CheckCrawler(ip string) (bool, error)
}
BaiduStrategy is an interface defining the methods that all crawler check strategies must implement. Different search engines may have their own implementation of the BaiduStrategy interface to accommodate their specific methods for detecting crawlers.
func InitCrawlerDetector ¶
InitCrawlerDetector is a function that retrieves a BaiduStrategy instance from a pre-defined map of strategies called strategyMap, based on the specified crawler string. Each crawler in the map is associated with a specific initialization function for its strategy, which is assumed to have been initialized earlier and stored in the strategyMap. This function acts as a lookup to fetch the appropriate BaiduStrategy instance for a given crawler.
Parameters:
- crawler: A string that identifies the crawler whose BaiduStrategy instance needs to be retrieved. It acts as a key to the strategyMap.
Returns:
- BaiduStrategy: A BaiduStrategy instance associated with the provided crawler string. If the crawler string does not exist in the map, the function returns a nil value.
Usage Notes:
- The strategyMap is a global variable where the key is a string representing the crawler's name, and the value is an instance of a BaiduStrategy implementation specific to that crawler.

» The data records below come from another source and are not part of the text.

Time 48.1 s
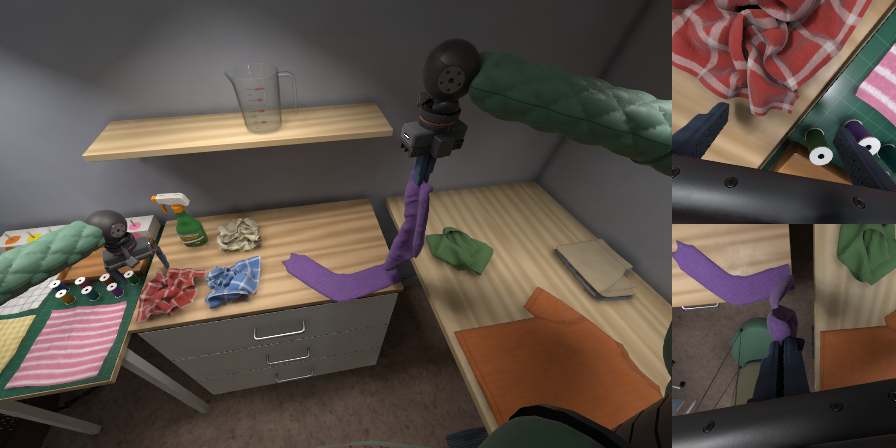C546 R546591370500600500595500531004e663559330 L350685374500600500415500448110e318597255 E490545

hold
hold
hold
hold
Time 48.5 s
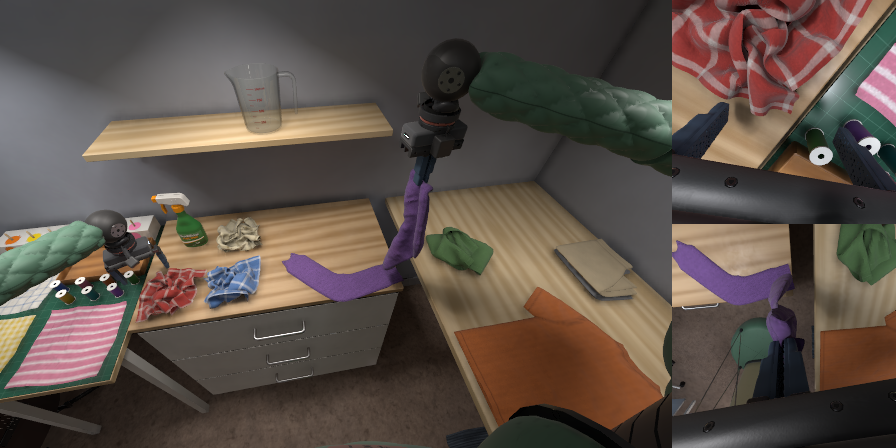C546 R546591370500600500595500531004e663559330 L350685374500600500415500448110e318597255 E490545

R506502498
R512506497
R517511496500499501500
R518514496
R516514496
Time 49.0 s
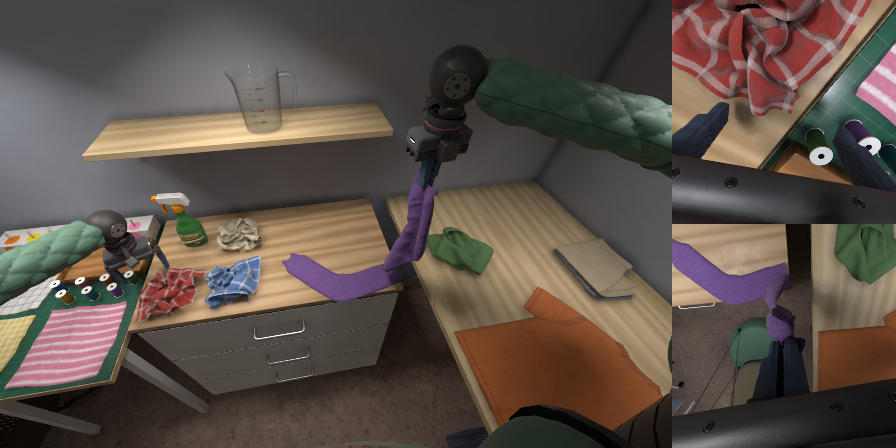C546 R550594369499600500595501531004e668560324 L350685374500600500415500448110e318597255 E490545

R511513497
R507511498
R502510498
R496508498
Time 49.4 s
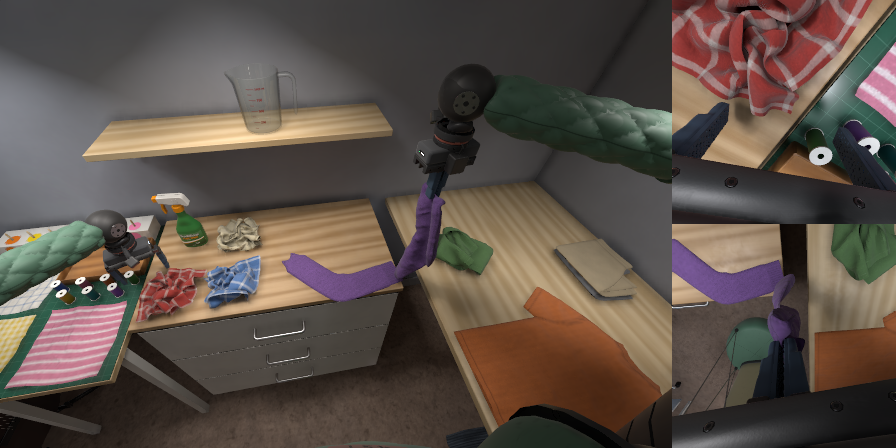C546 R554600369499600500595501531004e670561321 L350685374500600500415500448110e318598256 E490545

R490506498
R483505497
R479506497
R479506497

- The provided crawler string should match one of the keys in the strategyMap for the function to return a valid BaiduStrategy instance.
- If the crawler string is not found in the strategyMap or is misspelled, the function will return a nil value, which the caller must check for before proceeding to use the returned BaiduStrategy instance.
Example:
- To retrieve the BaiduStrategy associated with 'Google', you would call: googleStrategy := InitCrawlerDetector("Google")
type UniversalStrategy ¶
type UniversalStrategy struct {
Hosts []string // Hosts is a slice of strings that contains the hostnames or IP addresses used to identify crawlers.
}
UniversalStrategy is a structure that holds information relevant to a generic approach for checking crawlers across different search engines.

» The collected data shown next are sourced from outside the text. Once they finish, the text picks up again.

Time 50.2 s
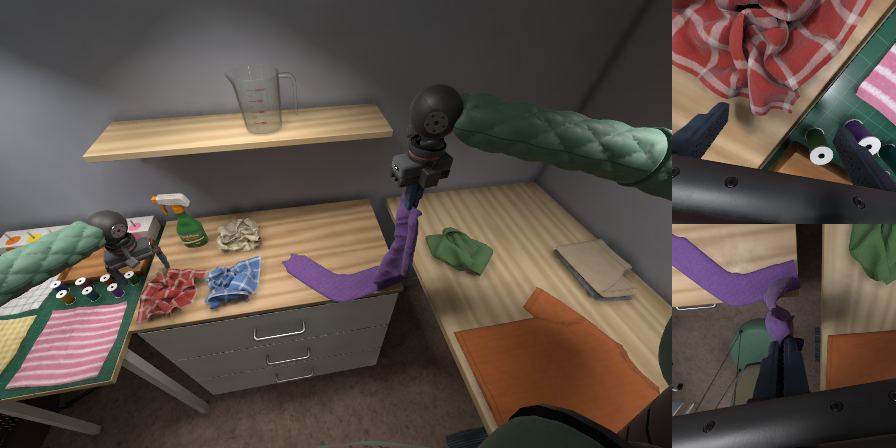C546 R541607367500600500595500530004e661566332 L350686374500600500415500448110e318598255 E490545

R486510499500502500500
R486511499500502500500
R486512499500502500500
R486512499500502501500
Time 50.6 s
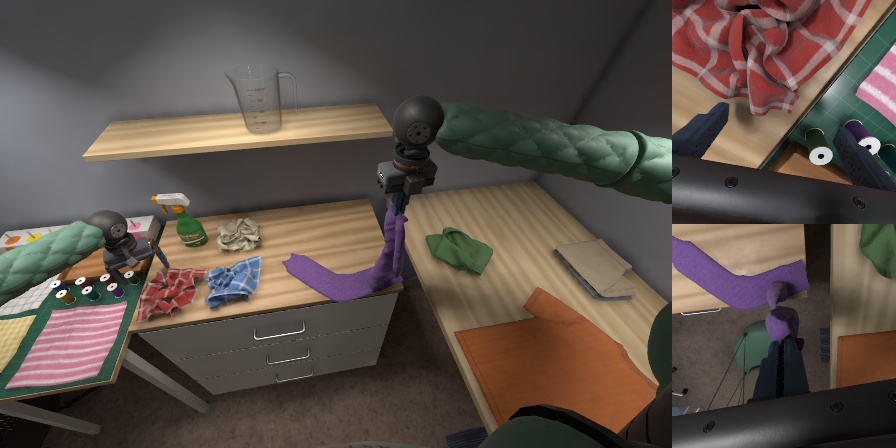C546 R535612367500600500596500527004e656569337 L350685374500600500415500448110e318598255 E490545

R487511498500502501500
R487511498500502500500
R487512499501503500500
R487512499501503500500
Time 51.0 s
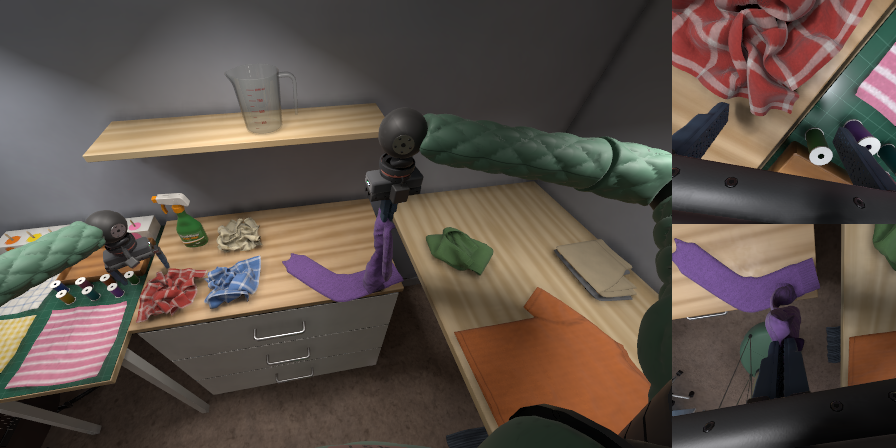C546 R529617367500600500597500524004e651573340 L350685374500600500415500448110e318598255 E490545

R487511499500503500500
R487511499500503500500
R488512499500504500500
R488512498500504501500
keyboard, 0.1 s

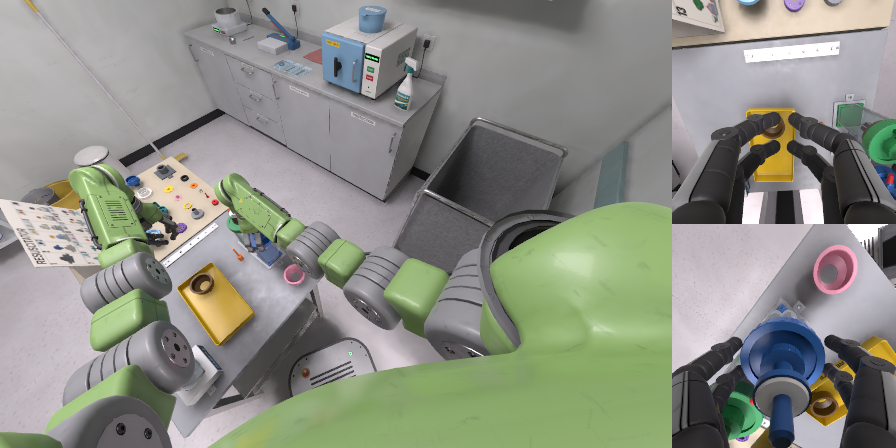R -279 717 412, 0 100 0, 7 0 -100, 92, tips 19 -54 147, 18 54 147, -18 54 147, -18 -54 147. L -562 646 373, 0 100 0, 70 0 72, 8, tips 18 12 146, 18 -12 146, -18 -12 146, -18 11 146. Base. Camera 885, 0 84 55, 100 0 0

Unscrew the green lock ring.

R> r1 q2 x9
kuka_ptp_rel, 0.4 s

func InitUniversalStrategy ¶
func InitUniversalStrategy(hosts []string) *UniversalStrategy
InitUniversalStrategy is a function that initializes a UniversalStrategy instance. It takes a slice of hosts as input, which represent the hostnames or IP addresses used to identify crawlers. The function returns a pointer to a new UniversalStrategy instance that embeds this input data.
Parameters:
- Hosts: This is a slice of strings that hold hostnames/IP addresses for crawler identification.
The function constructs a UniversalStrategy struct and sets its internal "Hosts" field to the input slice of hostnames/IP addresses.
func (*UniversalStrategy) CheckCrawler ¶
func (s *UniversalStrategy) CheckCrawler(ip string) (bool, error)
CheckCrawler is a method associated with the UniversalStrategy struct, intended to determine if a given IP address belongs to a known crawler, typically employed by search engines. It operates by performing a reverse lookup of the IP to obtain hostnames and then matching these against the UniversalStrategy's list of hosts that are known to be crawlers.
Parameters:
- IP: A string representing the IP address to be checked.
Returns:
- bool: True if the IP address is identified as a crawler, false otherwise.
- error: Any error encountered during the execution of the IP lookup or subsequent operations.
The method performs the following steps:
- It executes a reverse DNS lookup on the given IP address to retrieve associated hostnames.
- If an error occurs during the lookup, it returns false along with the error.
- If no hostnames are found, it means the IP cannot be linked to any crawler and returns false.
- If hostnames are found, it attempts to match them with known crawler hosts in the UniversalStrategy's list. This is done through a custom matchHost method that is not shown here.
- If there's no match, it returns false.
- If a match is found, it then performs a forward IP lookup for the matched hostname to verify the IP address.
- If the forward lookup yields an error, it returns false and the error.
- Finally, it checks if the list of IPs from the forward lookup of the hostname contains the original IP address. If so, it confirms the IP address belongs to a known crawler and returns true; otherwise, it returns false.